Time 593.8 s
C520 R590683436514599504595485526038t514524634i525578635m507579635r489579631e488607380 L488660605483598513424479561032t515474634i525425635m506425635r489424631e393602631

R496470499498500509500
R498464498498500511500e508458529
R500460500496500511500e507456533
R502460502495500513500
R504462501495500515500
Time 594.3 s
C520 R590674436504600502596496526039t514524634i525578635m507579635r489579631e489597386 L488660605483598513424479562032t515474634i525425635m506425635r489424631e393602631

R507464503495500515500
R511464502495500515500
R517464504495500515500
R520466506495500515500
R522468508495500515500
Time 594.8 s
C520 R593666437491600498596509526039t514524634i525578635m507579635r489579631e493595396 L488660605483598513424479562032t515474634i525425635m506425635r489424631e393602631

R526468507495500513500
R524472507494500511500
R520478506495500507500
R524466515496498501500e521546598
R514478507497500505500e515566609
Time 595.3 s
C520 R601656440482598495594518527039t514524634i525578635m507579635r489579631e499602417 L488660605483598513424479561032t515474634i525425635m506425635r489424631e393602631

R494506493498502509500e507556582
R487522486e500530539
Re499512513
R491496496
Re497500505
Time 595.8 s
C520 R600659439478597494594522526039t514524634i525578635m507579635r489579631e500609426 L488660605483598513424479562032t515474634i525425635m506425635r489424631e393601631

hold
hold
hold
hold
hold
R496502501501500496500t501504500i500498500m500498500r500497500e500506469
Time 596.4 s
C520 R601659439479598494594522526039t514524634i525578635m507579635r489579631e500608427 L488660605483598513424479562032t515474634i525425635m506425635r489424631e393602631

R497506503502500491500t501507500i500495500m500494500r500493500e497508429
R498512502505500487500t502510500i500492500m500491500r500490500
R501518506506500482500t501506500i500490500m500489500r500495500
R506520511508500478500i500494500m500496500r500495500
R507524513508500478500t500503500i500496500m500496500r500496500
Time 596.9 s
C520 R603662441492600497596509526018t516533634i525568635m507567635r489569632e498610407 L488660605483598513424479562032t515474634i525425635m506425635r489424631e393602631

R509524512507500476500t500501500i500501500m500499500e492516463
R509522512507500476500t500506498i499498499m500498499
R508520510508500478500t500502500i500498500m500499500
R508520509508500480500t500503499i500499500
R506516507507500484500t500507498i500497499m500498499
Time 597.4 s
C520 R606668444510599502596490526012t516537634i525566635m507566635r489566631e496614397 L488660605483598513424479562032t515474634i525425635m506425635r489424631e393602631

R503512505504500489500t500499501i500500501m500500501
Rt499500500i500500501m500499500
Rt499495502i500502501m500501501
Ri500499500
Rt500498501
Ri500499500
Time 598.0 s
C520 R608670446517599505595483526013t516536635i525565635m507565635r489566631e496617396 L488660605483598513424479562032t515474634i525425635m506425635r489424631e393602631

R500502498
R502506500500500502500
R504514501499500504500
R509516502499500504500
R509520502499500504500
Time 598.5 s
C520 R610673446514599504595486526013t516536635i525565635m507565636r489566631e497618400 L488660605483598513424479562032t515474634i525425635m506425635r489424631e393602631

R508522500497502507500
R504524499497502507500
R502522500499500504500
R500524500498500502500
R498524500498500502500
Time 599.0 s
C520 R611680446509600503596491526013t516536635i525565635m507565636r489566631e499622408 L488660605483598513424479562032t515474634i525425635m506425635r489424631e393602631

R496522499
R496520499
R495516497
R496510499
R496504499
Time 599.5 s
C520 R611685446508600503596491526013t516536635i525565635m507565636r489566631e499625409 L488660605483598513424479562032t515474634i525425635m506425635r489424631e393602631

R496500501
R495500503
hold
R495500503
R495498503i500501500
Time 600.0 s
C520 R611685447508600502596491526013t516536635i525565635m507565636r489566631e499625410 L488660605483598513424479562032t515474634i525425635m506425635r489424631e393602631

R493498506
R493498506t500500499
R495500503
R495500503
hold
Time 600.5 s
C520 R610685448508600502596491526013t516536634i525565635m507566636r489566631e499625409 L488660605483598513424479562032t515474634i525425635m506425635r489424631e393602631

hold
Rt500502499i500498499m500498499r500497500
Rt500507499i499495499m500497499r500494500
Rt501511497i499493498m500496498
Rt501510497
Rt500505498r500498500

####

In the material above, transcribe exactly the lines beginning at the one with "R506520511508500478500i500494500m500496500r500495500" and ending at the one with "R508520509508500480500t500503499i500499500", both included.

R506520511508500478500i500494500m500496500r500495500
R507524513508500478500t500503500i500496500m500496500r500496500
Time 596.9 s
C520 R603662441492600497596509526018t516533634i525568635m507567635r489569632e498610407 L488660605483598513424479562032t515474634i525425635m506425635r489424631e393602631

R509524512507500476500t500501500i500501500m500499500e492516463
R509522512507500476500t500506498i499498499m500498499
R508520510508500478500t500502500i500498500m500499500
R508520509508500480500t500503499i500499500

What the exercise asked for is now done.